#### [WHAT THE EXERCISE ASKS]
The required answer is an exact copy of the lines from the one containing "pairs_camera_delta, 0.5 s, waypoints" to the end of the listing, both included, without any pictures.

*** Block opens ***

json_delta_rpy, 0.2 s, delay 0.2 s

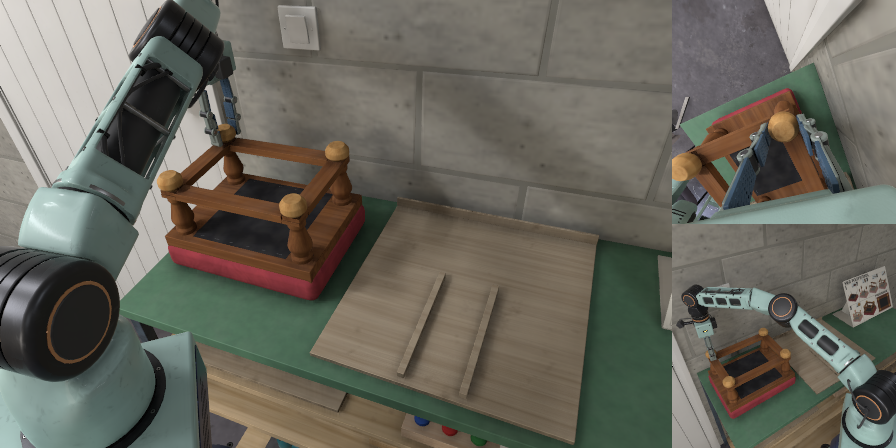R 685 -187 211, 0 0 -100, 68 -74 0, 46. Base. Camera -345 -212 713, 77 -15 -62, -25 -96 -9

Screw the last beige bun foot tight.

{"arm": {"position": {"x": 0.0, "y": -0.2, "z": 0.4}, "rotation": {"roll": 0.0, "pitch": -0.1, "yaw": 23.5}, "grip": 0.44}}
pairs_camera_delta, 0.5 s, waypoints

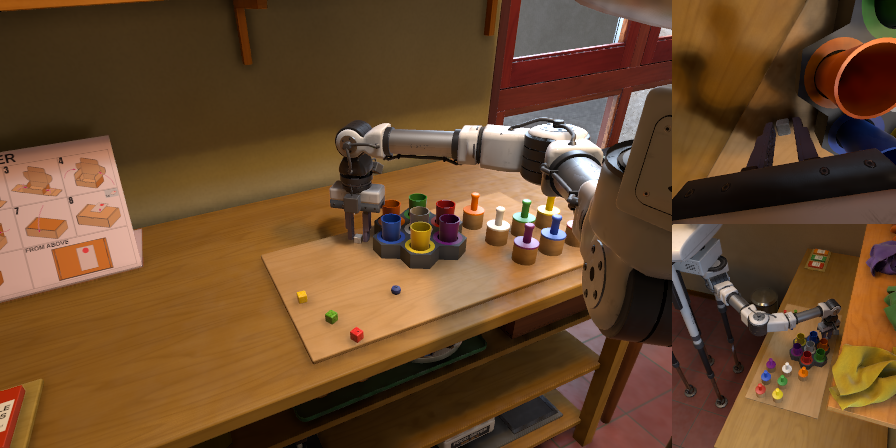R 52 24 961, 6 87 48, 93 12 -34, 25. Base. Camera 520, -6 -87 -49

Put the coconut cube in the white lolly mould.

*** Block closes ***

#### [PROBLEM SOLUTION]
pairs_camera_delta, 0.5 s, waypoints

R 52 24 961, 6 87 48, 93 12 -34, 25. Base. Camera 520, -6 -87 -49

Put the coconut cube in the white lolly mould.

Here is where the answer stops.